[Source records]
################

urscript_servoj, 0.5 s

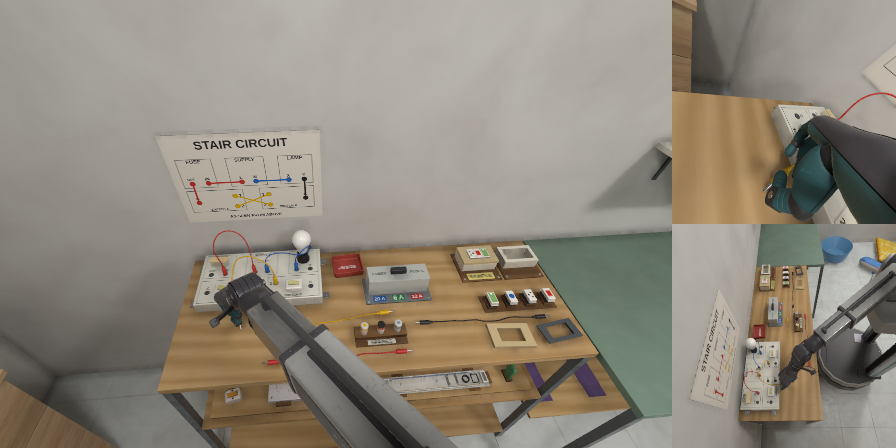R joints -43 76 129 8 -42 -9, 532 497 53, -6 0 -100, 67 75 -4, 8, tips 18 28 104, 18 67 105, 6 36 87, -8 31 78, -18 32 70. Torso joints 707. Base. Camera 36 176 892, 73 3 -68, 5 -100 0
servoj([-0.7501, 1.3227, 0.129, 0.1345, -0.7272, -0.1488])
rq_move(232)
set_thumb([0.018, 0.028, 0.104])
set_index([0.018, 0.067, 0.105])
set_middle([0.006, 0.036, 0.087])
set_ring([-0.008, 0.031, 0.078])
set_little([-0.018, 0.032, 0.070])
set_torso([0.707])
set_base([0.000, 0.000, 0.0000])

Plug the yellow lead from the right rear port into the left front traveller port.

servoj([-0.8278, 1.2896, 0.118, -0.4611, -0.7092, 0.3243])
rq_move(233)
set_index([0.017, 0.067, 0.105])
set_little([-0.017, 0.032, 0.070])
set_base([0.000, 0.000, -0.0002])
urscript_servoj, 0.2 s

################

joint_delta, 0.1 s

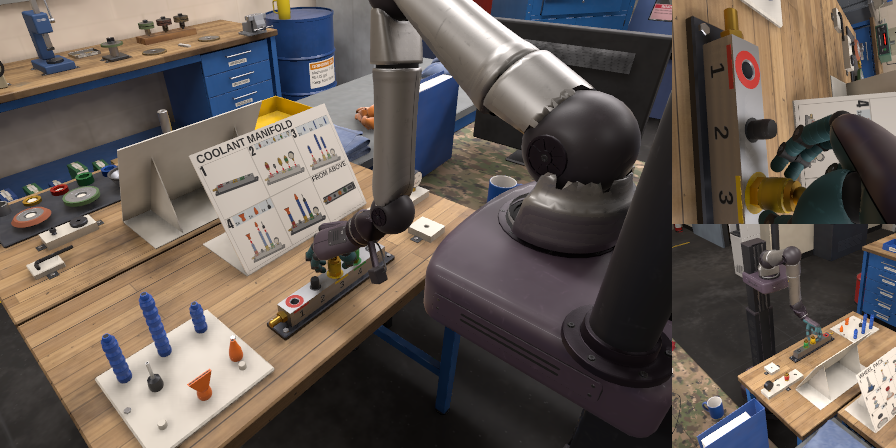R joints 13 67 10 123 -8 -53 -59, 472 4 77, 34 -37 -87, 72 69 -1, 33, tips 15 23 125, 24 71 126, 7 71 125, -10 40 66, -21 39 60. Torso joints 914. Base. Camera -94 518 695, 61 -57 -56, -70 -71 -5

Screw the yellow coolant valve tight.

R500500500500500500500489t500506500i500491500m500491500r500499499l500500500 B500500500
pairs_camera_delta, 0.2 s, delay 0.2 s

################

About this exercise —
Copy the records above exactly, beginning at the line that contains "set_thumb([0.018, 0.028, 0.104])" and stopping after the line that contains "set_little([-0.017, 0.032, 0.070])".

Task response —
set_thumb([0.018, 0.028, 0.104])
set_index([0.018, 0.067, 0.105])
set_middle([0.006, 0.036, 0.087])
set_ring([-0.008, 0.031, 0.078])
set_little([-0.018, 0.032, 0.070])
set_torso([0.707])
set_base([0.000, 0.000, 0.0000])

Plug the yellow lead from the right rear port into the left front traveller port.

servoj([-0.8278, 1.2896, 0.118, -0.4611, -0.7092, 0.3243])
rq_move(233)
set_index([0.017, 0.067, 0.105])
set_little([-0.017, 0.032, 0.070])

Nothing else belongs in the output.